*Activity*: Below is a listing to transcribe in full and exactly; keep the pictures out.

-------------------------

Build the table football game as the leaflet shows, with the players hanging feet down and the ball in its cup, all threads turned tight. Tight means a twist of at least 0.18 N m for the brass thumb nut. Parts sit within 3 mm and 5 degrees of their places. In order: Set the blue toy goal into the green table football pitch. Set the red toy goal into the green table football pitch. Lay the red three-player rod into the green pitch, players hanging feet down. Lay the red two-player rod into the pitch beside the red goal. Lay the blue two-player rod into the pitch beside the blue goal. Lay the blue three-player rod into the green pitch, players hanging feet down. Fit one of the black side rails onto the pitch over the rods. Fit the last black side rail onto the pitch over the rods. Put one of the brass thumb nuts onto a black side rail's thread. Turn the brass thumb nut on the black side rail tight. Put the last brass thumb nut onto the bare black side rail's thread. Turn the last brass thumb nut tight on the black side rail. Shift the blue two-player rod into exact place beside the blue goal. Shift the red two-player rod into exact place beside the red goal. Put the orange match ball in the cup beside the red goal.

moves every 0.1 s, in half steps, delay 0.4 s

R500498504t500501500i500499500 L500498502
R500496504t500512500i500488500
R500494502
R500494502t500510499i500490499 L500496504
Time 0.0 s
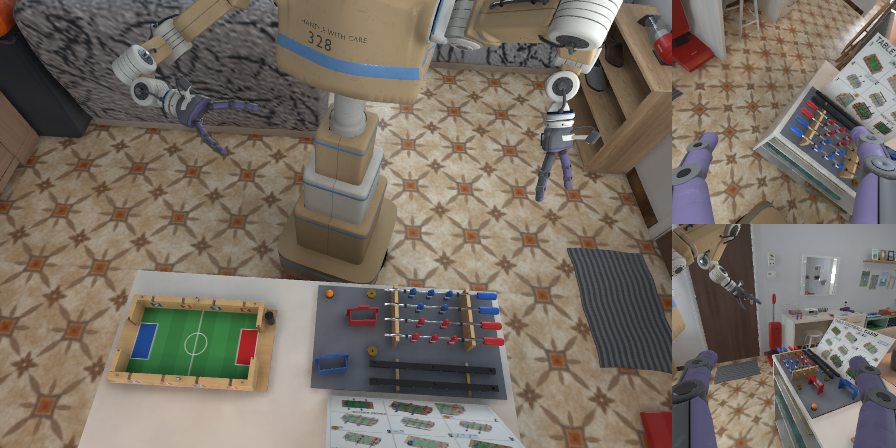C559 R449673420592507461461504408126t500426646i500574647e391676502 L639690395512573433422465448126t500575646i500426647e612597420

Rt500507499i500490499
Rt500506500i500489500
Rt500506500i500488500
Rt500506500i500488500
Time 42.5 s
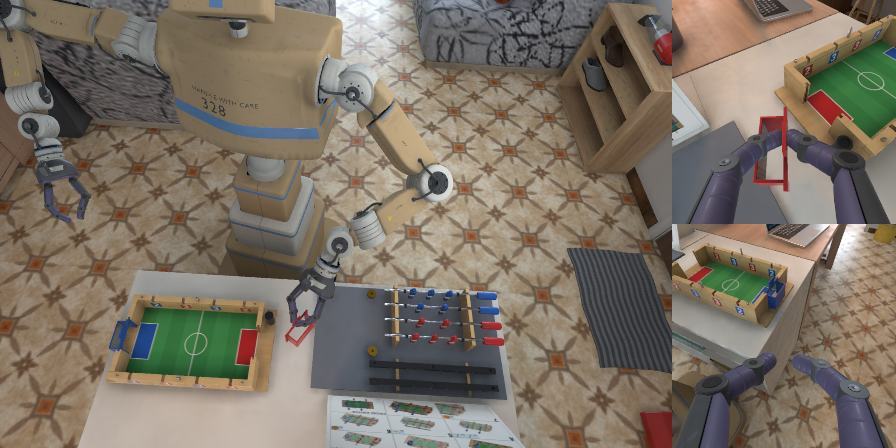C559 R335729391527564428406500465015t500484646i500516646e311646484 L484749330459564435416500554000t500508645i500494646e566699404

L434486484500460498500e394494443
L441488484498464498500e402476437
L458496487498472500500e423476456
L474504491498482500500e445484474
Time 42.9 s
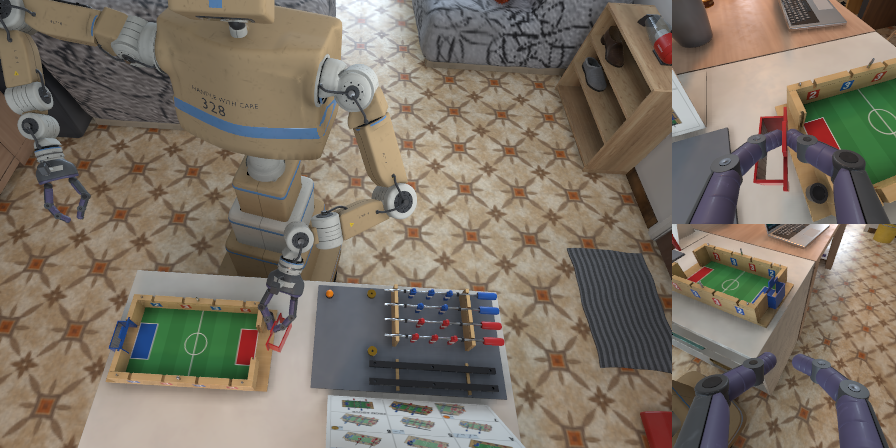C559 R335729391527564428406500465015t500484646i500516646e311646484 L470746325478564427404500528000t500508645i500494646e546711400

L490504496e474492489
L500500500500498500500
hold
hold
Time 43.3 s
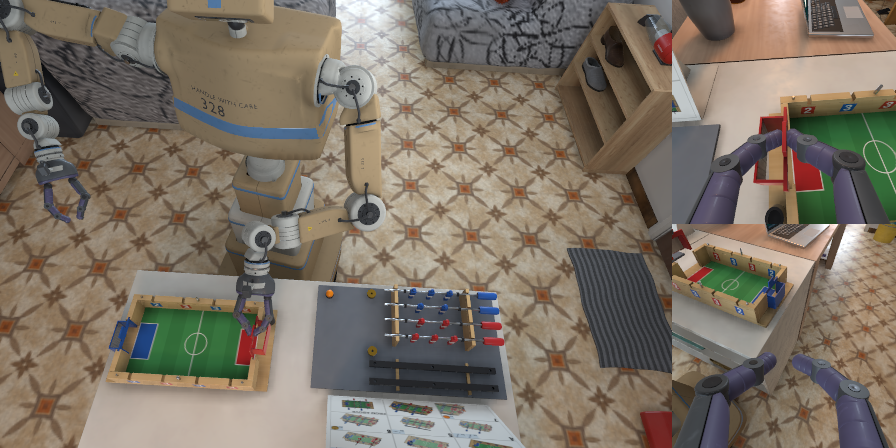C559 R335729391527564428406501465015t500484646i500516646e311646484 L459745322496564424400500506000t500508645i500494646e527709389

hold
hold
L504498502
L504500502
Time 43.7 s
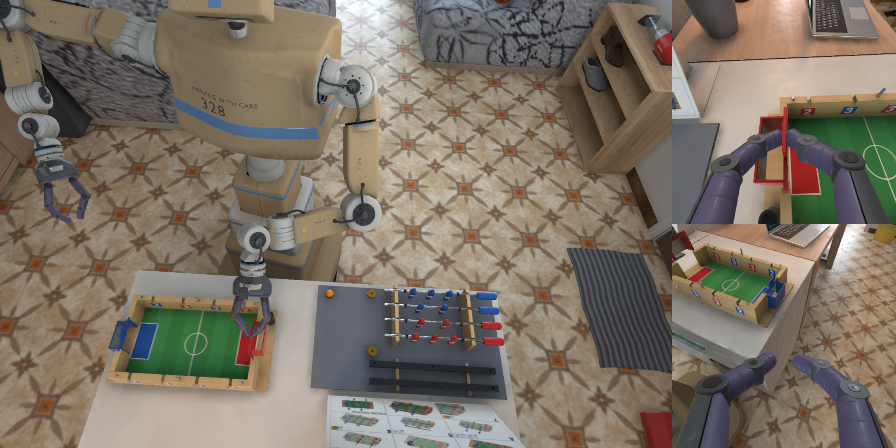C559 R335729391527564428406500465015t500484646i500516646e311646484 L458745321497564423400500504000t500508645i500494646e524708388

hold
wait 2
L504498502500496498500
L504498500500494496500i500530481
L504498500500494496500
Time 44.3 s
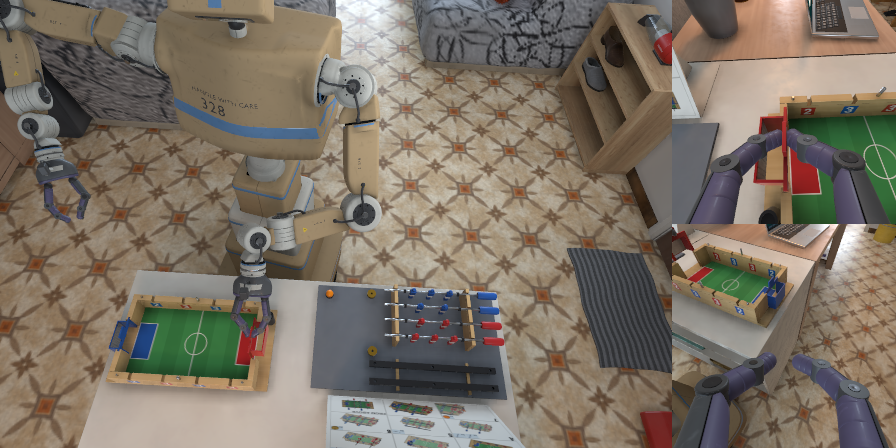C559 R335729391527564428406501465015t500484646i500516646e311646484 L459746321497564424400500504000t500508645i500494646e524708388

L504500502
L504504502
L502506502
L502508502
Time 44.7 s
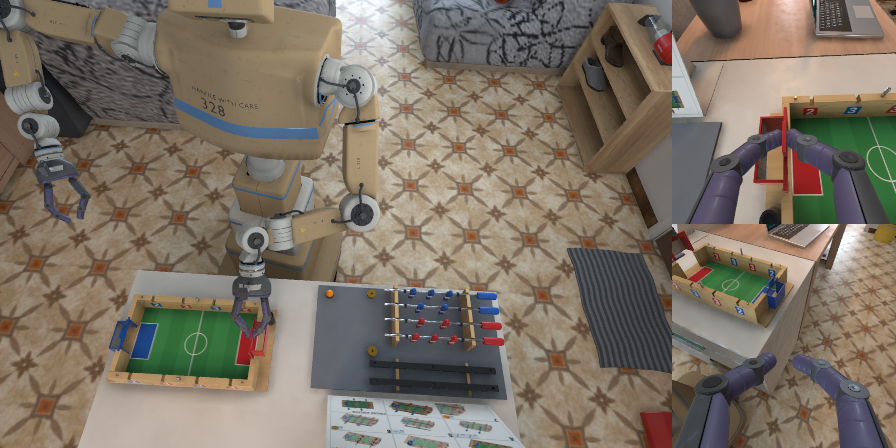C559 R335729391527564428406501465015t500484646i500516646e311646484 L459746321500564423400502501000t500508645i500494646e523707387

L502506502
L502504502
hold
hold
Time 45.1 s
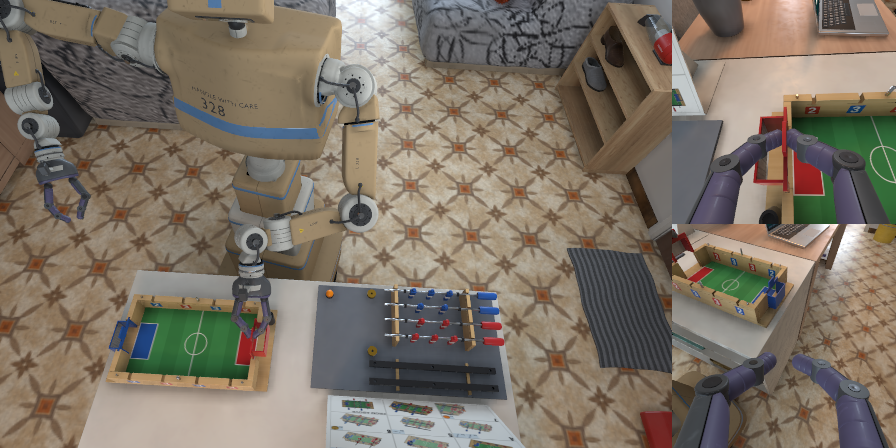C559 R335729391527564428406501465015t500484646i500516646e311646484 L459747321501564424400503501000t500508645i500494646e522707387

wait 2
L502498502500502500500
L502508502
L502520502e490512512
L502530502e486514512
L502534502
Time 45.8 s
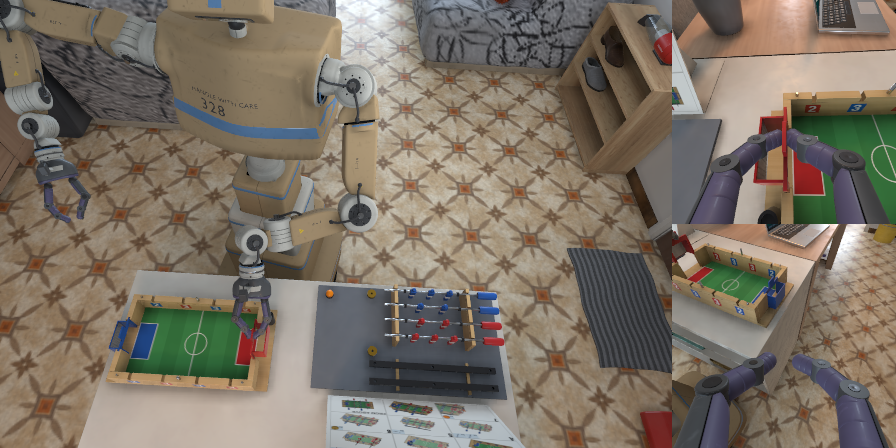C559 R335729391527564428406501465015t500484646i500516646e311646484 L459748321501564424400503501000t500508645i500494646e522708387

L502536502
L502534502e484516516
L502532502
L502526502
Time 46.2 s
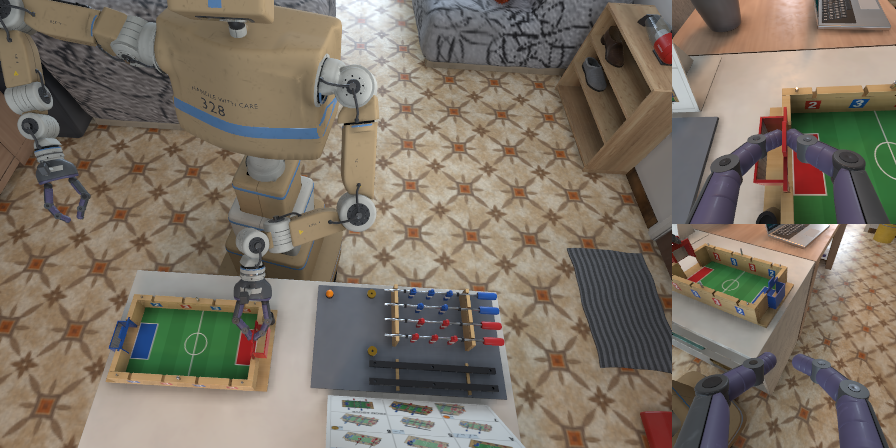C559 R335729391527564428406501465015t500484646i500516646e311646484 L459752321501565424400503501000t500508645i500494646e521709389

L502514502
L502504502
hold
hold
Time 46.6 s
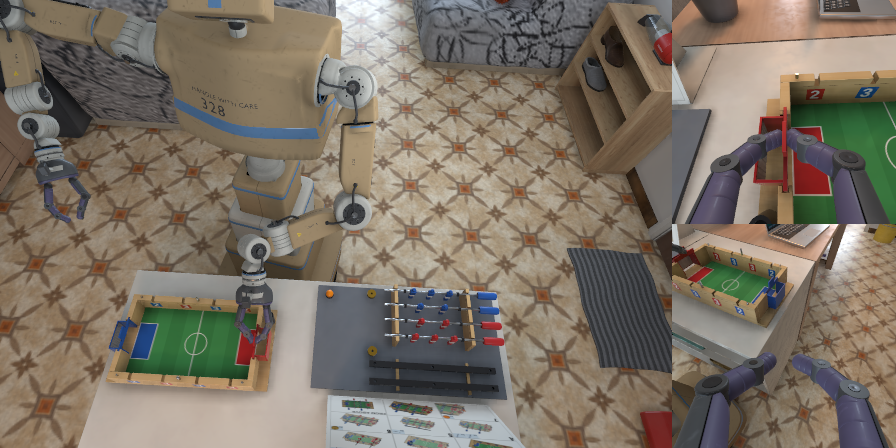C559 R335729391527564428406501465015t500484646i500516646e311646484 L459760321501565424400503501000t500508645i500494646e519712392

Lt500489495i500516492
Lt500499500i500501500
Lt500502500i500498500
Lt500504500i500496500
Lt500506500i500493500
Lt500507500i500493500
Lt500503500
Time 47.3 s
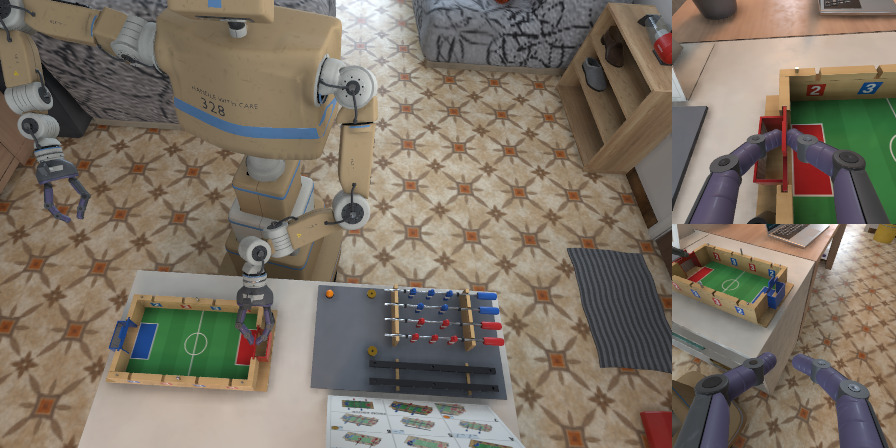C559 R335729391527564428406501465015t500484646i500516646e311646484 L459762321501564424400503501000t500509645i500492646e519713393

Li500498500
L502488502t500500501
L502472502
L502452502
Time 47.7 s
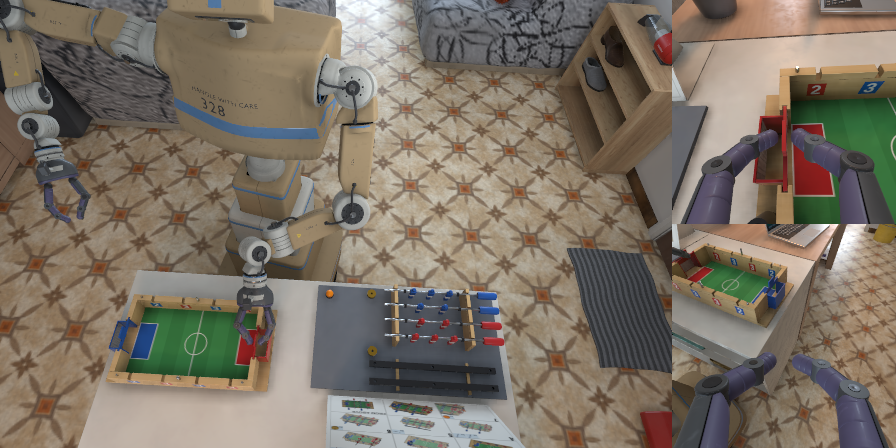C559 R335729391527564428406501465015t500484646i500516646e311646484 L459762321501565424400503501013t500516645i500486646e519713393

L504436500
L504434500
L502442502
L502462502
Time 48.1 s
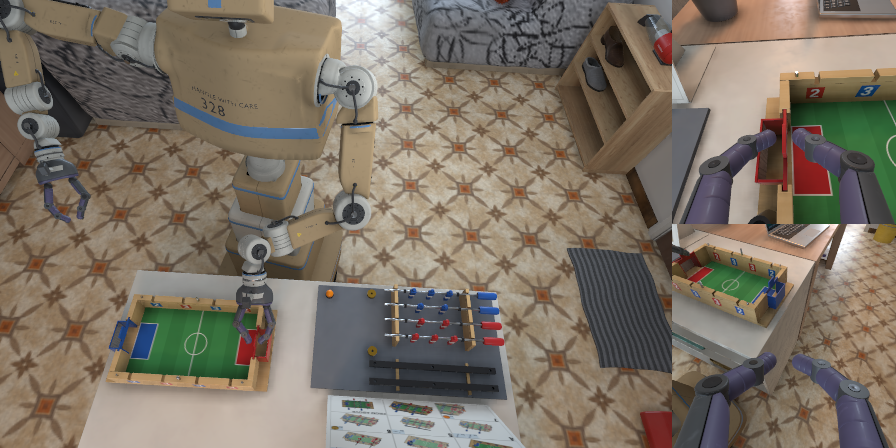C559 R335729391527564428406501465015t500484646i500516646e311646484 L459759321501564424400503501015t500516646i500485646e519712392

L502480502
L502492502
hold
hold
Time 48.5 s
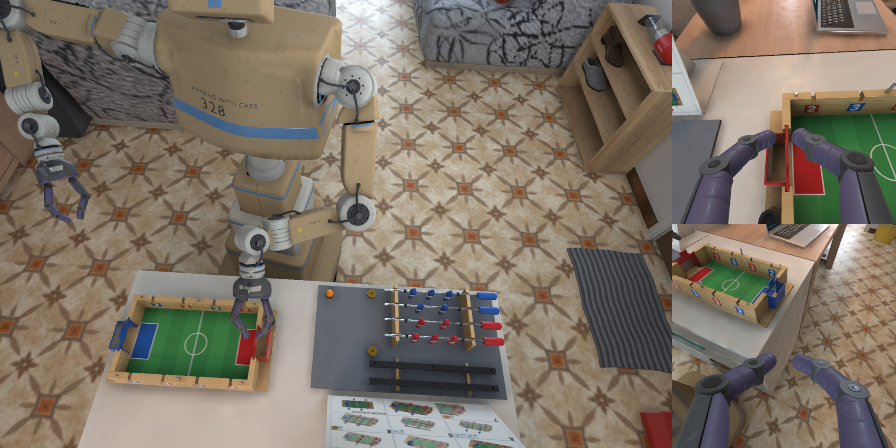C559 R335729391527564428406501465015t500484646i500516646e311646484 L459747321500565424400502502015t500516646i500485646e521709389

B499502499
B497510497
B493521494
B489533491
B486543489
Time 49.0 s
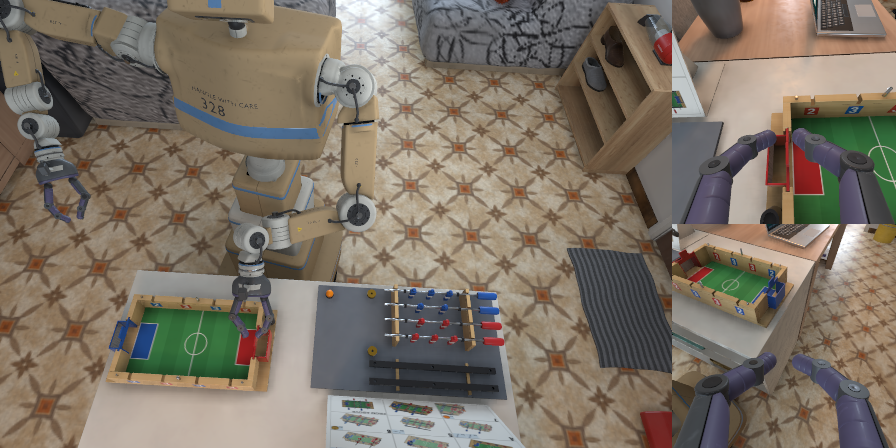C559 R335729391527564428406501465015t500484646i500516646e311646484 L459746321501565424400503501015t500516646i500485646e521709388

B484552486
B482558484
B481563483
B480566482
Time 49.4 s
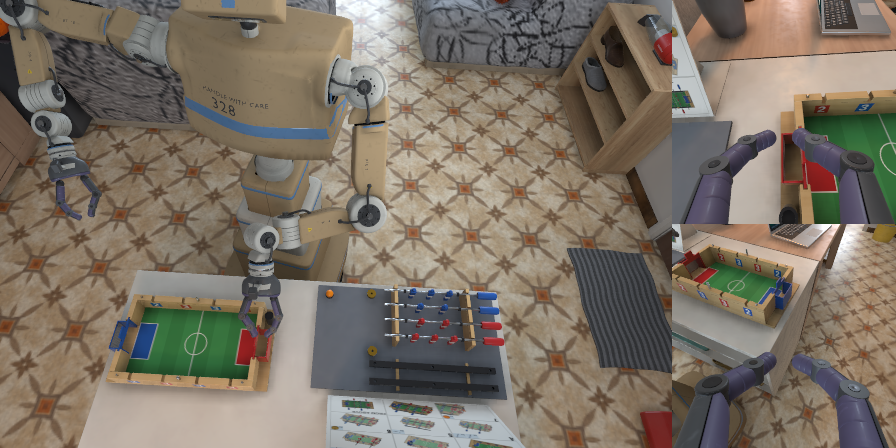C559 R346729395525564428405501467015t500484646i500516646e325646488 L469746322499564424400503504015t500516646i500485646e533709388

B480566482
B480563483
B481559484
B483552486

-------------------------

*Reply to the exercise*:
Build the table football game as the leaflet shows, with the players hanging feet down and the ball in its cup, all threads turned tight. Tight means a twist of at least 0.18 N m for the brass thumb nut. Parts sit within 3 mm and 5 degrees of their places. In order: Set the blue toy goal into the green table football pitch. Set the red toy goal into the green table football pitch. Lay the red three-player rod into the green pitch, players hanging feet down. Lay the red two-player rod into the pitch beside the red goal. Lay the blue two-player rod into the pitch beside the blue goal. Lay the blue three-player rod into the green pitch, players hanging feet down. Fit one of the black side rails onto the pitch over the rods. Fit the last black side rail onto the pitch over the rods. Put one of the brass thumb nuts onto a black side rail's thread. Turn the brass thumb nut on the black side rail tight. Put the last brass thumb nut onto the bare black side rail's thread. Turn the last brass thumb nut tight on the black side rail. Shift the blue two-player rod into exact place beside the blue goal. Shift the red two-player rod into exact place beside the red goal. Put the orange match ball in the cup beside the red goal.

moves every 0.1 s, in half steps, delay 0.4 s

R500498504t500501500i500499500 L500498502
R500496504t500512500i500488500
R500494502
R500494502t500510499i500490499 L500496504
Time 0.0 s
C559 R449673420592507461461504408126t500426646i500574647e391676502 L639690395512573433422465448126t500575646i500426647e612597420

Rt500507499i500490499
Rt500506500i500489500
Rt500506500i500488500
Rt500506500i500488500
Time 42.5 s
C559 R335729391527564428406500465015t500484646i500516646e311646484 L484749330459564435416500554000t500508645i500494646e566699404

L434486484500460498500e394494443
L441488484498464498500e402476437
L458496487498472500500e423476456
L474504491498482500500e445484474
Time 42.9 s
C559 R335729391527564428406500465015t500484646i500516646e311646484 L470746325478564427404500528000t500508645i500494646e546711400

L490504496e474492489
L500500500500498500500
hold
hold
Time 43.3 s
C559 R335729391527564428406501465015t500484646i500516646e311646484 L459745322496564424400500506000t500508645i500494646e527709389

hold
hold
L504498502
L504500502
Time 43.7 s
C559 R335729391527564428406500465015t500484646i500516646e311646484 L458745321497564423400500504000t500508645i500494646e524708388

hold
wait 2
L504498502500496498500
L504498500500494496500i500530481
L504498500500494496500
Time 44.3 s
C559 R335729391527564428406501465015t500484646i500516646e311646484 L459746321497564424400500504000t500508645i500494646e524708388

L504500502
L504504502
L502506502
L502508502
Time 44.7 s
C559 R335729391527564428406501465015t500484646i500516646e311646484 L459746321500564423400502501000t500508645i500494646e523707387

L502506502
L502504502
hold
hold
Time 45.1 s
C559 R335729391527564428406501465015t500484646i500516646e311646484 L459747321501564424400503501000t500508645i500494646e522707387

wait 2
L502498502500502500500
L502508502
L502520502e490512512
L502530502e486514512
L502534502
Time 45.8 s
C559 R335729391527564428406501465015t500484646i500516646e311646484 L459748321501564424400503501000t500508645i500494646e522708387

L502536502
L502534502e484516516
L502532502
L502526502
Time 46.2 s
C559 R335729391527564428406501465015t500484646i500516646e311646484 L459752321501565424400503501000t500508645i500494646e521709389

L502514502
L502504502
hold
hold
Time 46.6 s
C559 R335729391527564428406501465015t500484646i500516646e311646484 L459760321501565424400503501000t500508645i500494646e519712392

Lt500489495i500516492
Lt500499500i500501500
Lt500502500i500498500
Lt500504500i500496500
Lt500506500i500493500
Lt500507500i500493500
Lt500503500
Time 47.3 s
C559 R335729391527564428406501465015t500484646i500516646e311646484 L459762321501564424400503501000t500509645i500492646e519713393

Li500498500
L502488502t500500501
L502472502
L502452502
Time 47.7 s
C559 R335729391527564428406501465015t500484646i500516646e311646484 L459762321501565424400503501013t500516645i500486646e519713393

L504436500
L504434500
L502442502
L502462502
Time 48.1 s
C559 R335729391527564428406501465015t500484646i500516646e311646484 L459759321501564424400503501015t500516646i500485646e519712392

L502480502
L502492502
hold
hold
Time 48.5 s
C559 R335729391527564428406501465015t500484646i500516646e311646484 L459747321500565424400502502015t500516646i500485646e521709389

B499502499
B497510497
B493521494
B489533491
B486543489
Time 49.0 s
C559 R335729391527564428406501465015t500484646i500516646e311646484 L459746321501565424400503501015t500516646i500485646e521709388

B484552486
B482558484
B481563483
B480566482
Time 49.4 s
C559 R346729395525564428405501467015t500484646i500516646e325646488 L469746322499564424400503504015t500516646i500485646e533709388

B480566482
B480563483
B481559484
B483552486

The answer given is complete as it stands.